Why Chevron Corporation’s Stock Slid 10.9% in February

Silhouette of an offshore oil platform at sunset

What happened

Shares of Chevron Corporation (NYSE: CVX) sold off last month, falling nearly 11% after reporting disappointing fourth-quarter results amid a stock market sell-off.

So what

At first glance, Chevron’s fourth-quarter numbers looked good, with the oil giant earning $3.1 billion, or $1.64 per share. This was well ahead of the consensus estimate of $1.22 per share. However, the results included a $2 billion benefit from recent changes in the U.S. tax code. That masked weakness in the company’s international refining operations, which only pulled in $84 million of earnings last quarter, down from $357 million in the year-ago period.

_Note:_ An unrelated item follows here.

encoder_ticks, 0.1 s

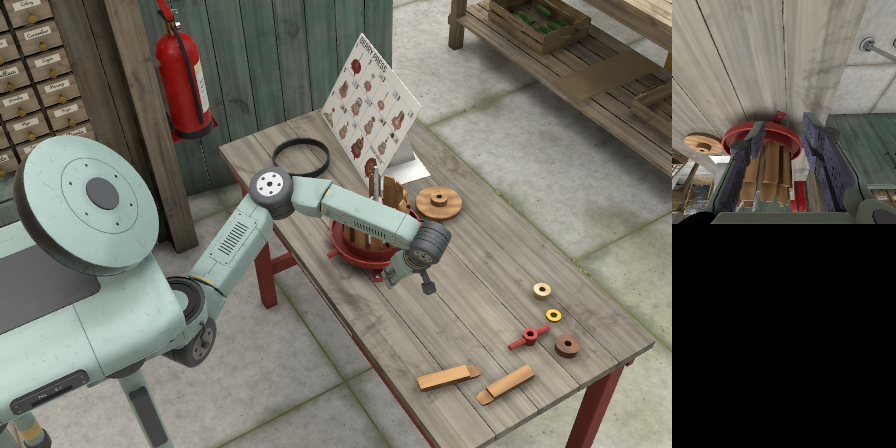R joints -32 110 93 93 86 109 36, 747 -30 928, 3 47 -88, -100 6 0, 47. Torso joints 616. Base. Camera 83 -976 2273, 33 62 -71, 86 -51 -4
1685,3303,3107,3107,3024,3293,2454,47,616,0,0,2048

Those results came on the heels of an equally disappointing report from fellow oil giant ExxonMobil (NYSE: XOM). Those dual disappointments led analysts to trim their price targets on these big oil companies. Wells Fargo, for example, maintained its outperform rating on Chevron but cut its price target from $129 to $125, while tweaking its target for Exxon from $88 to $87. Meanwhile, Jefferies maintained its buy rating on Chevron but snipped its price target from $152 to $149 per share, while also adjusting Exxon’s from $90 to $88.

That said, analysts generally had a more favorable view on Chevron’s quarter than Exxon’s. That’s why, for example, Barclays upgraded Chevron from equal weight to overweight and raised its price target from $130 to $135, citing its belief that the company’s fundamentals are improving faster than its peers. That included Exxon, which it downgraded from overweight to underweight, while cutting its price target from $84 to $91. That upgrade was one reason Chevron managed to slightly outperform Exxon last month, which was a brutal one for the oil giant after it plunged 15%.

Now what

As a result of last month’s slide, Chevron is starting to become a very compelling stock for income seekers, especially after recently increasing its dividend 3.7%, which pushed its yield close to 4%. The oil giant firmly believes that the payout is on solid ground.

In fact, CEO Michael Wirth recently stated that “we intend to grow free cash flow in 2018 and thereafter…even with no commodity price appreciation.” Because of that, the company believes it can increase its dividend over time and could soon resume its share-repurchase program.